Chemfp has been updated to read and write the num_bits. Note that RDKit’s UIntSparseIntVect uses 2**32-1 to mean 2**32 bits, and RDKit’s ULongSparseIntVect uses 2**64-1 to mean 2**64 bits. These are special cases in RDKit. Chemfp does not currently adjust the size to reflect the actual number of bits possible.
The “fold” count conversion method in fpc2fps now supports a
--hash option. The distribution of RDKit topological torsion
indices after modulo folding are poorly distributed. This is because
the first 9 bits (or 11 bits with --includeChirality 1) contain
type information for the first atom, the second 9 (or 11) bits
contains the type information for the second, and so on. Modulo
folding at 1024 bits means that only the first 10 bits are used. For
topological torsions this means only the first atom type and perhaps
one bit of the second type are used – the rest are ignored! Instead,
with --hash 1 the index is used to seed a pseudo-random number
generator to generate the value to hash. This gives a much better
distribution of hashed values.
The “superimpose” count conversion in fpc2fps now uses a maximum
count, with a default 1000, as an upper-bound for the feature
count. Without it, a fingerprint like “1:4294967295” caused the
converter to take a very long time to generate a byte fingerprint with
all bits set to 1. Use --max-count to change the size.
Note
While the superimpose conversion method in chemfp requires a valid license key to generate more than 50,000 fingerprints in the same process, there is a special exception for fpc2fps which allows unlimited conversion.
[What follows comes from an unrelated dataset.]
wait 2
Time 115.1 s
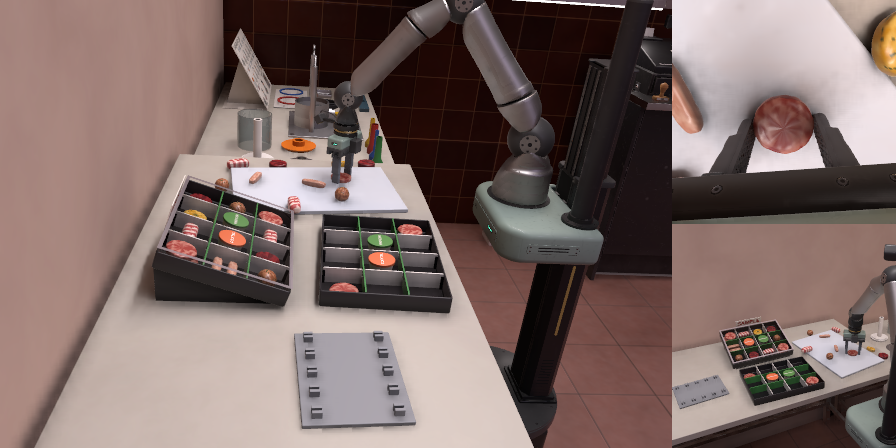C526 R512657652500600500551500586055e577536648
The “rdkit-count-sim” method name in fpc2fpc was changed to “rdkit-countsim”, to match the use in the paper.
Other changes
A change in RDKit 2025.09.4 caused some of the SECFP fingerprints to change. Chemfp refers to these new fingerprints as “RDKit-SECFP/2” and the older ones as “RDKit-SECFP/1”.
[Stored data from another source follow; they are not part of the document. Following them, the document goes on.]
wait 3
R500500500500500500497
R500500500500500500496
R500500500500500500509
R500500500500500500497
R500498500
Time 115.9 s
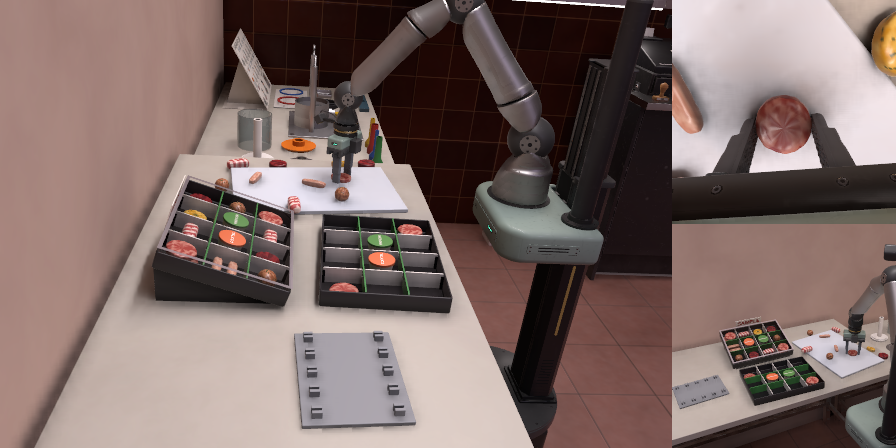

Chemfp 5.0 added support for Python 3.14, NumPy 2.4, and click 8.2. The changes were minimal and limited to the test suite. The “license” field in pyproject.toml file was updated to reflect a breaking change to the format.
Chemfp 5.1 is the last version of chemfp to support Python 3.9, which reached its end-of-life (that is, support by the Python core developers) on 31 October 2025.
If the environment variable CHEMFP_CYTHONIZE is “1” then setup.py will always cythonize the .pyz files to c, instead of using timestamps. This is useful if you’ve upgraded Cython and want to rebuild the cythonized C extensions.
The FPC parser in chemfp 5.0 used terms like “bit number” for the feature index. This was visible in the error messages like “Sparse bit number must be < 2**64”. These have been replaced with “feature index”, such as “Feature index must be < 2**64”.
Finally, there are a number of bug fixes, corrected typos, and other small changes that aren’t worth noting.